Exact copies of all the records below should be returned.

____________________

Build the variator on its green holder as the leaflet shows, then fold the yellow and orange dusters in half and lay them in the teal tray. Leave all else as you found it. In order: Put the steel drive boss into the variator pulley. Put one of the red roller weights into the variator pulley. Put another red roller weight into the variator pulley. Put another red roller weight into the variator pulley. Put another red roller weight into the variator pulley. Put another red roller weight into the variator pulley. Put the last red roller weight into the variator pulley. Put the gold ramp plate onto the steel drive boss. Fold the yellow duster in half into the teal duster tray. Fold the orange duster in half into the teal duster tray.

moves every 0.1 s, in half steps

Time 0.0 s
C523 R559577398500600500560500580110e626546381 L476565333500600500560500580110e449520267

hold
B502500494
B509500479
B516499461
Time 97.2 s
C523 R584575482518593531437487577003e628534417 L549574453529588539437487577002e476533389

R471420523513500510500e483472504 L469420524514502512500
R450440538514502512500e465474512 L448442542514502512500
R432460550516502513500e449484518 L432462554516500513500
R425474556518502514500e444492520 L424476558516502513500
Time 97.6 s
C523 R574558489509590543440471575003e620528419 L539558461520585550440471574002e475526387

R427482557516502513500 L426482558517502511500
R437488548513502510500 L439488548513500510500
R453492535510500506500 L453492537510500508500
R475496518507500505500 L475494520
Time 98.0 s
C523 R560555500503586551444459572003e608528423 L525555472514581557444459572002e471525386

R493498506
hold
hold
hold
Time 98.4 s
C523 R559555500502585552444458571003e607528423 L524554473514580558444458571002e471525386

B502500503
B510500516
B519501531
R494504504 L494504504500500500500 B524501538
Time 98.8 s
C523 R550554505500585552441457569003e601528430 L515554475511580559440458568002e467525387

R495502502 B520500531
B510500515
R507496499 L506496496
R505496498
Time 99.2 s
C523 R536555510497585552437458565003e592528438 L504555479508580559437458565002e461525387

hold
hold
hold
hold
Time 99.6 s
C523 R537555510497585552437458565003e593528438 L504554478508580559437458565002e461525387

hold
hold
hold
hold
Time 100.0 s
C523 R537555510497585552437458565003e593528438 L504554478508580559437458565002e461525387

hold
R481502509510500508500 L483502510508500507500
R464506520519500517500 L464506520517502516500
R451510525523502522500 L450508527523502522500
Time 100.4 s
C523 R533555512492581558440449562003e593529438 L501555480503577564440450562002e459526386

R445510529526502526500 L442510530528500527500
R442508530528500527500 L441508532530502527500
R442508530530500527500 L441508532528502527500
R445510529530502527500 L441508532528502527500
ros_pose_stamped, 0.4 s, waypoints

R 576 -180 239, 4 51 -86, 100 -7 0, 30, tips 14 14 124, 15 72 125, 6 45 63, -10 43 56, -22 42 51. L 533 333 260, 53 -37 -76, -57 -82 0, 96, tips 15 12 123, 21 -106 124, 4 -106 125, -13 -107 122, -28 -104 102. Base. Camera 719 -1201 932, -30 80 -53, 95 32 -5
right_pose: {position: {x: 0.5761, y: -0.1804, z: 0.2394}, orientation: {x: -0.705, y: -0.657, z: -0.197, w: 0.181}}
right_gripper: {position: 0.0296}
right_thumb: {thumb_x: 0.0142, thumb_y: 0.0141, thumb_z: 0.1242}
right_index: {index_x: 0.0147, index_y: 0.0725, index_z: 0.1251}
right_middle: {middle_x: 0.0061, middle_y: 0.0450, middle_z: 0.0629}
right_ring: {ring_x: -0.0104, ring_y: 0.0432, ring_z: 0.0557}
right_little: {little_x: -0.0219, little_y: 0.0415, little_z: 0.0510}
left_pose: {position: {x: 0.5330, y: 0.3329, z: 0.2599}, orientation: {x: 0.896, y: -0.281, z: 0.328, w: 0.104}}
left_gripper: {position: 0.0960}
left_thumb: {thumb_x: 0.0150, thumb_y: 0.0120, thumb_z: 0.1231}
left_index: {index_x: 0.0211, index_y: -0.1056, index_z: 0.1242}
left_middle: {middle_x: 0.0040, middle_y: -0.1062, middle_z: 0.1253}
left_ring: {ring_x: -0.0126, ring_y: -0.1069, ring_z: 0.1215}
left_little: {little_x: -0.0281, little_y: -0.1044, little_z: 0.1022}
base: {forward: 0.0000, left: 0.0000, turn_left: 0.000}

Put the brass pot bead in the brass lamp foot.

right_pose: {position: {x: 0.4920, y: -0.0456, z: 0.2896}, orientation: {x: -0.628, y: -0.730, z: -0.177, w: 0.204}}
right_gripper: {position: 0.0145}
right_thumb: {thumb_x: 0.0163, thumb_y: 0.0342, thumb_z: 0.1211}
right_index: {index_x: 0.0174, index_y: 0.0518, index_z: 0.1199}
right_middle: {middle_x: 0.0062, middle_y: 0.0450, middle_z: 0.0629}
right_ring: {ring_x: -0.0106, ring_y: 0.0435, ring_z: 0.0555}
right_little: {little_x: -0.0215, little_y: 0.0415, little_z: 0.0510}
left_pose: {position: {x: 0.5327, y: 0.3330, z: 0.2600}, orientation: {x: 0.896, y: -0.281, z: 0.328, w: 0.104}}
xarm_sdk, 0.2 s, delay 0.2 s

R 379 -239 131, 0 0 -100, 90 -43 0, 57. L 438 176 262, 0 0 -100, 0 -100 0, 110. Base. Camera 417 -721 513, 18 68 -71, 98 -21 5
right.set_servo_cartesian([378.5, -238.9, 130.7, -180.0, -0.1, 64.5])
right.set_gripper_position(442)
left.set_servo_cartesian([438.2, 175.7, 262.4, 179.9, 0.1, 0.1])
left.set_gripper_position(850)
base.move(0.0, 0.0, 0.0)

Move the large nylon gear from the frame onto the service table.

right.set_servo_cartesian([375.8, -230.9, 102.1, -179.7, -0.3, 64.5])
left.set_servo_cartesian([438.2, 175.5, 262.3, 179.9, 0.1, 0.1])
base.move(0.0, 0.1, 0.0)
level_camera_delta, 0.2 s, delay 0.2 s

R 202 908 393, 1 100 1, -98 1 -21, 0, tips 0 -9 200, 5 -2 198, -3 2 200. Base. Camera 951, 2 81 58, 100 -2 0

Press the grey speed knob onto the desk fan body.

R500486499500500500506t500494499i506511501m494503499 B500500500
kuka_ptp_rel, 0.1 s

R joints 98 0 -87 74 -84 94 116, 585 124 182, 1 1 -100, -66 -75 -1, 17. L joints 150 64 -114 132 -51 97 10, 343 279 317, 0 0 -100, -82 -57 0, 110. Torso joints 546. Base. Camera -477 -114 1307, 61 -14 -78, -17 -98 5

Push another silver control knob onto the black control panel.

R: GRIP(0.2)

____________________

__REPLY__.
Build the variator on its green holder as the leaflet shows, then fold the yellow and orange dusters in half and lay them in the teal tray. Leave all else as you found it. In order: Put the steel drive boss into the variator pulley. Put one of the red roller weights into the variator pulley. Put another red roller weight into the variator pulley. Put another red roller weight into the variator pulley. Put another red roller weight into the variator pulley. Put another red roller weight into the variator pulley. Put the last red roller weight into the variator pulley. Put the gold ramp plate onto the steel drive boss. Fold the yellow duster in half into the teal duster tray. Fold the orange duster in half into the teal duster tray.

moves every 0.1 s, in half steps

Time 0.0 s
C523 R559577398500600500560500580110e626546381 L476565333500600500560500580110e449520267

hold
B502500494
B509500479
B516499461
Time 97.2 s
C523 R584575482518593531437487577003e628534417 L549574453529588539437487577002e476533389

R471420523513500510500e483472504 L469420524514502512500
R450440538514502512500e465474512 L448442542514502512500
R432460550516502513500e449484518 L432462554516500513500
R425474556518502514500e444492520 L424476558516502513500
Time 97.6 s
C523 R574558489509590543440471575003e620528419 L539558461520585550440471574002e475526387

R427482557516502513500 L426482558517502511500
R437488548513502510500 L439488548513500510500
R453492535510500506500 L453492537510500508500
R475496518507500505500 L475494520
Time 98.0 s
C523 R560555500503586551444459572003e608528423 L525555472514581557444459572002e471525386

R493498506
hold
hold
hold
Time 98.4 s
C523 R559555500502585552444458571003e607528423 L524554473514580558444458571002e471525386

B502500503
B510500516
B519501531
R494504504 L494504504500500500500 B524501538
Time 98.8 s
C523 R550554505500585552441457569003e601528430 L515554475511580559440458568002e467525387

R495502502 B520500531
B510500515
R507496499 L506496496
R505496498
Time 99.2 s
C523 R536555510497585552437458565003e592528438 L504555479508580559437458565002e461525387

hold
hold
hold
hold
Time 99.6 s
C523 R537555510497585552437458565003e593528438 L504554478508580559437458565002e461525387

hold
hold
hold
hold
Time 100.0 s
C523 R537555510497585552437458565003e593528438 L504554478508580559437458565002e461525387

hold
R481502509510500508500 L483502510508500507500
R464506520519500517500 L464506520517502516500
R451510525523502522500 L450508527523502522500
Time 100.4 s
C523 R533555512492581558440449562003e593529438 L501555480503577564440450562002e459526386

R445510529526502526500 L442510530528500527500
R442508530528500527500 L441508532530502527500
R442508530530500527500 L441508532528502527500
R445510529530502527500 L441508532528502527500
ros_pose_stamped, 0.4 s, waypoints

R 576 -180 239, 4 51 -86, 100 -7 0, 30, tips 14 14 124, 15 72 125, 6 45 63, -10 43 56, -22 42 51. L 533 333 260, 53 -37 -76, -57 -82 0, 96, tips 15 12 123, 21 -106 124, 4 -106 125, -13 -107 122, -28 -104 102. Base. Camera 719 -1201 932, -30 80 -53, 95 32 -5
right_pose: {position: {x: 0.5761, y: -0.1804, z: 0.2394}, orientation: {x: -0.705, y: -0.657, z: -0.197, w: 0.181}}
right_gripper: {position: 0.0296}
right_thumb: {thumb_x: 0.0142, thumb_y: 0.0141, thumb_z: 0.1242}
right_index: {index_x: 0.0147, index_y: 0.0725, index_z: 0.1251}
right_middle: {middle_x: 0.0061, middle_y: 0.0450, middle_z: 0.0629}
right_ring: {ring_x: -0.0104, ring_y: 0.0432, ring_z: 0.0557}
right_little: {little_x: -0.0219, little_y: 0.0415, little_z: 0.0510}
left_pose: {position: {x: 0.5330, y: 0.3329, z: 0.2599}, orientation: {x: 0.896, y: -0.281, z: 0.328, w: 0.104}}
left_gripper: {position: 0.0960}
left_thumb: {thumb_x: 0.0150, thumb_y: 0.0120, thumb_z: 0.1231}
left_index: {index_x: 0.0211, index_y: -0.1056, index_z: 0.1242}
left_middle: {middle_x: 0.0040, middle_y: -0.1062, middle_z: 0.1253}
left_ring: {ring_x: -0.0126, ring_y: -0.1069, ring_z: 0.1215}
left_little: {little_x: -0.0281, little_y: -0.1044, little_z: 0.1022}
base: {forward: 0.0000, left: 0.0000, turn_left: 0.000}

Put the brass pot bead in the brass lamp foot.

right_pose: {position: {x: 0.4920, y: -0.0456, z: 0.2896}, orientation: {x: -0.628, y: -0.730, z: -0.177, w: 0.204}}
right_gripper: {position: 0.0145}
right_thumb: {thumb_x: 0.0163, thumb_y: 0.0342, thumb_z: 0.1211}
right_index: {index_x: 0.0174, index_y: 0.0518, index_z: 0.1199}
right_middle: {middle_x: 0.0062, middle_y: 0.0450, middle_z: 0.0629}
right_ring: {ring_x: -0.0106, ring_y: 0.0435, ring_z: 0.0555}
right_little: {little_x: -0.0215, little_y: 0.0415, little_z: 0.0510}
left_pose: {position: {x: 0.5327, y: 0.3330, z: 0.2600}, orientation: {x: 0.896, y: -0.281, z: 0.328, w: 0.104}}
xarm_sdk, 0.2 s, delay 0.2 s

R 379 -239 131, 0 0 -100, 90 -43 0, 57. L 438 176 262, 0 0 -100, 0 -100 0, 110. Base. Camera 417 -721 513, 18 68 -71, 98 -21 5
right.set_servo_cartesian([378.5, -238.9, 130.7, -180.0, -0.1, 64.5])
right.set_gripper_position(442)
left.set_servo_cartesian([438.2, 175.7, 262.4, 179.9, 0.1, 0.1])
left.set_gripper_position(850)
base.move(0.0, 0.0, 0.0)

Move the large nylon gear from the frame onto the service table.

right.set_servo_cartesian([375.8, -230.9, 102.1, -179.7, -0.3, 64.5])
left.set_servo_cartesian([438.2, 175.5, 262.3, 179.9, 0.1, 0.1])
base.move(0.0, 0.1, 0.0)
level_camera_delta, 0.2 s, delay 0.2 s

R 202 908 393, 1 100 1, -98 1 -21, 0, tips 0 -9 200, 5 -2 198, -3 2 200. Base. Camera 951, 2 81 58, 100 -2 0

Press the grey speed knob onto the desk fan body.

R500486499500500500506t500494499i506511501m494503499 B500500500
kuka_ptp_rel, 0.1 s

R joints 98 0 -87 74 -84 94 116, 585 124 182, 1 1 -100, -66 -75 -1, 17. L joints 150 64 -114 132 -51 97 10, 343 279 317, 0 0 -100, -82 -57 0, 110. Torso joints 546. Base. Camera -477 -114 1307, 61 -14 -78, -17 -98 5

Push another silver control knob onto the black control panel.

R: GRIP(0.2)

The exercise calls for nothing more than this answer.